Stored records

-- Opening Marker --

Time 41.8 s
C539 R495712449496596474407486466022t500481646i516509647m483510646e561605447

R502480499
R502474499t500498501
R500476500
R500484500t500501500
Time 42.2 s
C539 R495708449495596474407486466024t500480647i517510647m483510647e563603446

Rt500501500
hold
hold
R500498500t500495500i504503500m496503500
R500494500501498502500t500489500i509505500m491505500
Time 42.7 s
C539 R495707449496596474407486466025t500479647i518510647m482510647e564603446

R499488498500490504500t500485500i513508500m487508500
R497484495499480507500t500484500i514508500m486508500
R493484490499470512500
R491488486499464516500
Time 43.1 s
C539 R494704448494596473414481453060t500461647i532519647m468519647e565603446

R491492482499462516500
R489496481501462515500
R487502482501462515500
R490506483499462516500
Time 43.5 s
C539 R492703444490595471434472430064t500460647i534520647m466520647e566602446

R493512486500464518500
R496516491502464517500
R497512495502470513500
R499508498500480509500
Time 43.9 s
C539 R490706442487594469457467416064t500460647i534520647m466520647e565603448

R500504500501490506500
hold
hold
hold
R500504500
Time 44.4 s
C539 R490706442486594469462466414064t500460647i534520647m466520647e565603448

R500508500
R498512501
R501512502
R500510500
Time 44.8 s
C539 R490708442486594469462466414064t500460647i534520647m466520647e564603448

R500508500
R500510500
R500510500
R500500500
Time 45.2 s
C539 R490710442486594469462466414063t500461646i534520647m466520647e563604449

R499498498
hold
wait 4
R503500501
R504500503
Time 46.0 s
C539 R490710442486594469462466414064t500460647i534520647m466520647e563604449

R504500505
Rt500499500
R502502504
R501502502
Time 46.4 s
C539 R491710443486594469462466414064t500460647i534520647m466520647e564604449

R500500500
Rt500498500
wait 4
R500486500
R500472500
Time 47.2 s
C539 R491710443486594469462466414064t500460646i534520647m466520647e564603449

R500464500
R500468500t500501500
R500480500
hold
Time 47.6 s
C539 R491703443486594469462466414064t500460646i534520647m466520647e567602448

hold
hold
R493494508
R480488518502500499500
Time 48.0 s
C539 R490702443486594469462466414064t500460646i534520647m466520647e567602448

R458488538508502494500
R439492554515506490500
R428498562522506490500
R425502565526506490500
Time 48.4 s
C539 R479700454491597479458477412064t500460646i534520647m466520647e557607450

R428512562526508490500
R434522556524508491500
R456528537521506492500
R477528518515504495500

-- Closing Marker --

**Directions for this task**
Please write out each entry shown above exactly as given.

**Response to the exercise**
Time 41.8 s
C539 R495712449496596474407486466022t500481646i516509647m483510646e561605447

R502480499
R502474499t500498501
R500476500
R500484500t500501500
Time 42.2 s
C539 R495708449495596474407486466024t500480647i517510647m483510647e563603446

Rt500501500
hold
hold
R500498500t500495500i504503500m496503500
R500494500501498502500t500489500i509505500m491505500
Time 42.7 s
C539 R495707449496596474407486466025t500479647i518510647m482510647e564603446

R499488498500490504500t500485500i513508500m487508500
R497484495499480507500t500484500i514508500m486508500
R493484490499470512500
R491488486499464516500
Time 43.1 s
C539 R494704448494596473414481453060t500461647i532519647m468519647e565603446

R491492482499462516500
R489496481501462515500
R487502482501462515500
R490506483499462516500
Time 43.5 s
C539 R492703444490595471434472430064t500460647i534520647m466520647e566602446

R493512486500464518500
R496516491502464517500
R497512495502470513500
R499508498500480509500
Time 43.9 s
C539 R490706442487594469457467416064t500460647i534520647m466520647e565603448

R500504500501490506500
hold
hold
hold
R500504500
Time 44.4 s
C539 R490706442486594469462466414064t500460647i534520647m466520647e565603448

R500508500
R498512501
R501512502
R500510500
Time 44.8 s
C539 R490708442486594469462466414064t500460647i534520647m466520647e564603448

R500508500
R500510500
R500510500
R500500500
Time 45.2 s
C539 R490710442486594469462466414063t500461646i534520647m466520647e563604449

R499498498
hold
wait 4
R503500501
R504500503
Time 46.0 s
C539 R490710442486594469462466414064t500460647i534520647m466520647e563604449

R504500505
Rt500499500
R502502504
R501502502
Time 46.4 s
C539 R491710443486594469462466414064t500460647i534520647m466520647e564604449

R500500500
Rt500498500
wait 4
R500486500
R500472500
Time 47.2 s
C539 R491710443486594469462466414064t500460646i534520647m466520647e564603449

R500464500
R500468500t500501500
R500480500
hold
Time 47.6 s
C539 R491703443486594469462466414064t500460646i534520647m466520647e567602448

hold
hold
R493494508
R480488518502500499500
Time 48.0 s
C539 R490702443486594469462466414064t500460646i534520647m466520647e567602448

R458488538508502494500
R439492554515506490500
R428498562522506490500
R425502565526506490500
Time 48.4 s
C539 R479700454491597479458477412064t500460646i534520647m466520647e557607450

R428512562526508490500
R434522556524508491500
R456528537521506492500
R477528518515504495500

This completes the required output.